|Dabo v One Hudson Yards Owner, LLC|
|2019 NY Slip Op 07751|
|Decided on October 29, 2019|
|Appellate Division, First Department|
|Published by New York State Law Reporting Bureau pursuant to Judiciary Law § 431.|
|This opinion is uncorrected and subject to revision before publication in the Official Reports.|
Cornell Grace, P.C., New York (Porsha Johnson of counsel), for appellants.
Sullivan Papain Block McGrath & Cannavo, P.C., New York (Brian J. Shoot of counsel), for respondent.
Order, Supreme Court, New York County (Paul A. Goetz, J.), entered on or about October 12, 2018, which denied defendants' motion for a protective order to prevent disclosure of their insurer's accident investigation report, unanimously reversed, on the law, without costs, and the motion granted.

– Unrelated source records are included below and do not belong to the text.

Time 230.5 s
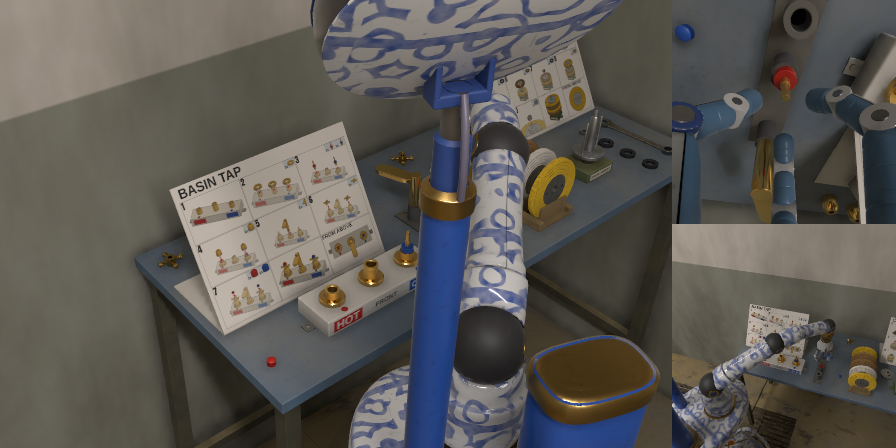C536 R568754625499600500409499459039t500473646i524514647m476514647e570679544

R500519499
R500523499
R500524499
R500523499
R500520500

Documents in an insurer's claim file, including an accident investigation report, that were prepared for litigation against its insured are immune from disclosure (see CPLR 3101[d]; Recant v Harwood, 222 AD2d 372, 373-374 [1st Dept 1995]). Although documents in a first-party insurance action prepared in an insurer's ordinary course of business in investigating whether to accept or reject coverage are discoverable (see CPLR 3101[g]; Brooklyn Union Gas Co. v American Home Assur. Co., 23 AD3d 190, 191 ), there is no indication that such documents are being protected here. In the absence of any demonstration of hardship by plaintiff, the insurer's accident investigation report remains privileged (see Veltre v Rainbow Convenience Store, Inc., 146 AD3d 416 [1st Dept 2017]).
THIS CONSTITUTES THE DECISION AND ORDER
OF THE SUPREME COURT, APPELLATE DIVISION, FIRST DEPARTMENT.